I struggle against the restraints. They’re old, rudimentary handcuffs attached to a chain that’s looped around the headboard. I can’t stay here.
Now that I can think properly, almost, the room still spins and shifts on occasion like a living beast, I pluck a pin from my hair.
Mama put it up so that my thick mane wouldn’t hide my body from the men who wanted to buy me. I’m repulsed by the memory. How could she do that?
Working the pin into the cuffs, I manage to free myself just as the door swings open again.
I go rigid. My muscles coil with tension, ready to sprint away from danger.
Cian reappears. He drags in my father at gunpoint.
I blink twice to make sure that I am not hallucinating. This scene very well could be wishful thinking. A gruesome daydream.
“You can’t do this to me, O’Rourke. We have a peace treaty,” Papa sputters, face red and eyes bulging. I never realized how much smaller he is than Cian until now. Seeing them side by side, Papa seems like a small, frail man—which he is not.
Cian presses the gun into the back of Papa’s head. “On your knees, Lorenzo. Now.”
Papa seethes at me, as if this is somehow my fault.
Then, like all bullies, my father folds as soon as he doesn’t have the upper hand. Flinging insults at Cian, he lowers himself to his knees.
“Confess,” Cian demands of him.
“Confess to what? I didn’t do anything, you Irish son of a whore.”
Cian’s jaw works for a moment before he says, “You beat your daughter.”
Papa laughs. “The slut deserved it. And after you see reason and let me go, I’m going to beat her all over again. Maybe I’ll even break a few bones this ti–”
Bang!
I jump and scream at the sudden, deafening sound. A few moments pass before I finally realize what happened.
Sticky redness splatters across my legs. Papa slumps, then collapses onto his face. That’s when I note that the gun has a silencer, though the sound was still intense in this small space.
A pool of blood grows around Papa’s head. He’s dead? At least, I think he’s dead. Though that seems impossible. Papa is invincible. No one can kill him. Many have tried over the years. He would never die. Until now…
But if death was that easy, someone would have put a bullet in his skull ages ago. They haven’t because he’s untouchable. Or so I’ve always thought.
“Ravenna.Ravenna.” Cian’s voice snaps me out of my stupor. “We have to go. Now.”
“Y-you killed him.” I point out the obvious, unable to contain my thoughts.
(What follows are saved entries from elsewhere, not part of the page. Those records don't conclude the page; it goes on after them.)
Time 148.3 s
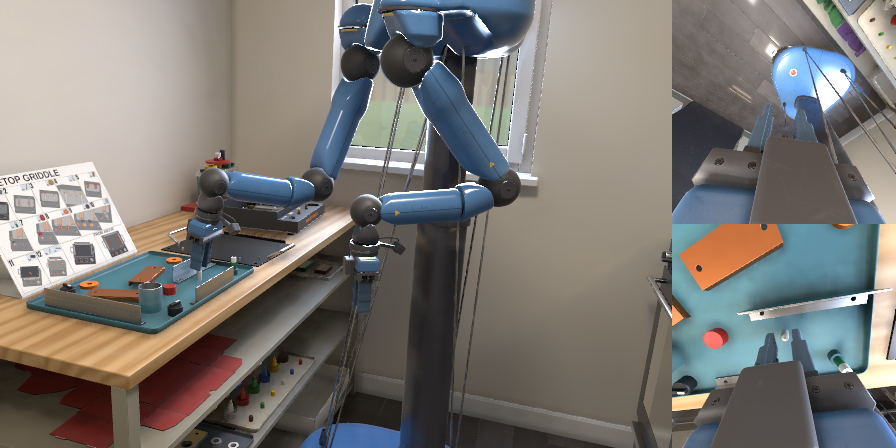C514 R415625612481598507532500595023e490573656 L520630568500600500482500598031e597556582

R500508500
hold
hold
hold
Cian’s lips form a tight line. “Yes.”
“Are you insane?” Does he realize what he’s done? With one bullet he’s ruined the treaty.
“Probably.”
“You’ve destroyed the peace between our people. This is a disaster. Why would you do that?” I wrack my brain for any logical explanation but my thoughts keep circling back to the same one.
I swallow hard, my stomach a flurry of butterflies. “You did this for me.”
As impossible as that seems. It’s the only answer. Isn’t it?
Grunting, Cian undoes his shirt and drapes it over my shoulders. I shove my arms through the sleeves. The garment hangs on my form like a tent.
Scooping me into his arms, he carries me through the door. “Yes. I did it for you. And I’d do it again in a heartbeat.”